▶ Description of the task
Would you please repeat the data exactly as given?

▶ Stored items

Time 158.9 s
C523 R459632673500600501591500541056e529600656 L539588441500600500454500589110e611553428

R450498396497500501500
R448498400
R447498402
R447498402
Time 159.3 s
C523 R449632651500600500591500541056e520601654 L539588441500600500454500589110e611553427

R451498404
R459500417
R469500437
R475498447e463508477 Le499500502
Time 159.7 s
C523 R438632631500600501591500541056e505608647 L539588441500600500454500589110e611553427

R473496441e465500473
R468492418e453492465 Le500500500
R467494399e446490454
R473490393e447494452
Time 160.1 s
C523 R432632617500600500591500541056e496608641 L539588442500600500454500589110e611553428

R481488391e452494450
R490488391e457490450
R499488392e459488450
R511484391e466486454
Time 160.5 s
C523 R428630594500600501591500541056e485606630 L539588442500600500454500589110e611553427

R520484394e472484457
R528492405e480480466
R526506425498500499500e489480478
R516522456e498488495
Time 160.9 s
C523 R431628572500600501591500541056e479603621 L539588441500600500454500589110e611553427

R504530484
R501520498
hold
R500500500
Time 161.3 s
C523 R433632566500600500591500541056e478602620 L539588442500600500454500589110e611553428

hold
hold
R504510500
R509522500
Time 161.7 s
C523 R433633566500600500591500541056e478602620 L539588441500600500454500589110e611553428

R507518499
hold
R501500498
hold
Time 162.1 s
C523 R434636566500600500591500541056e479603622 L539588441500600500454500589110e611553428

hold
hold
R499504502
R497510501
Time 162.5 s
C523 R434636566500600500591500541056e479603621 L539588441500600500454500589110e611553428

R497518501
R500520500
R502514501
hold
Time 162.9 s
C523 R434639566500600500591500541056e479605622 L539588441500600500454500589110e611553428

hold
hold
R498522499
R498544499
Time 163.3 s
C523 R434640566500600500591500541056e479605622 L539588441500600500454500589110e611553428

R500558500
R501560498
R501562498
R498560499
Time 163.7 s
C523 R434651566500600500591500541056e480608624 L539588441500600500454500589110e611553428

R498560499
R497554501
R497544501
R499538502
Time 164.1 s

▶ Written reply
Time 158.9 s
C523 R459632673500600501591500541056e529600656 L539588441500600500454500589110e611553428

R450498396497500501500
R448498400
R447498402
R447498402
Time 159.3 s
C523 R449632651500600500591500541056e520601654 L539588441500600500454500589110e611553427

R451498404
R459500417
R469500437
R475498447e463508477 Le499500502
Time 159.7 s
C523 R438632631500600501591500541056e505608647 L539588441500600500454500589110e611553427

R473496441e465500473
R468492418e453492465 Le500500500
R467494399e446490454
R473490393e447494452
Time 160.1 s
C523 R432632617500600500591500541056e496608641 L539588442500600500454500589110e611553428

R481488391e452494450
R490488391e457490450
R499488392e459488450
R511484391e466486454
Time 160.5 s
C523 R428630594500600501591500541056e485606630 L539588442500600500454500589110e611553427

R520484394e472484457
R528492405e480480466
R526506425498500499500e489480478
R516522456e498488495
Time 160.9 s
C523 R431628572500600501591500541056e479603621 L539588441500600500454500589110e611553427

R504530484
R501520498
hold
R500500500
Time 161.3 s
C523 R433632566500600500591500541056e478602620 L539588442500600500454500589110e611553428

hold
hold
R504510500
R509522500
Time 161.7 s
C523 R433633566500600500591500541056e478602620 L539588441500600500454500589110e611553428

R507518499
hold
R501500498
hold
Time 162.1 s
C523 R434636566500600500591500541056e479603622 L539588441500600500454500589110e611553428

hold
hold
R499504502
R497510501
Time 162.5 s
C523 R434636566500600500591500541056e479603621 L539588441500600500454500589110e611553428

R497518501
R500520500
R502514501
hold
Time 162.9 s
C523 R434639566500600500591500541056e479605622 L539588441500600500454500589110e611553428

hold
hold
R498522499
R498544499
Time 163.3 s
C523 R434640566500600500591500541056e479605622 L539588441500600500454500589110e611553428

R500558500
R501560498
R501562498
R498560499
Time 163.7 s
C523 R434651566500600500591500541056e480608624 L539588441500600500454500589110e611553428

R498560499
R497554501
R497544501
R499538502
Time 164.1 s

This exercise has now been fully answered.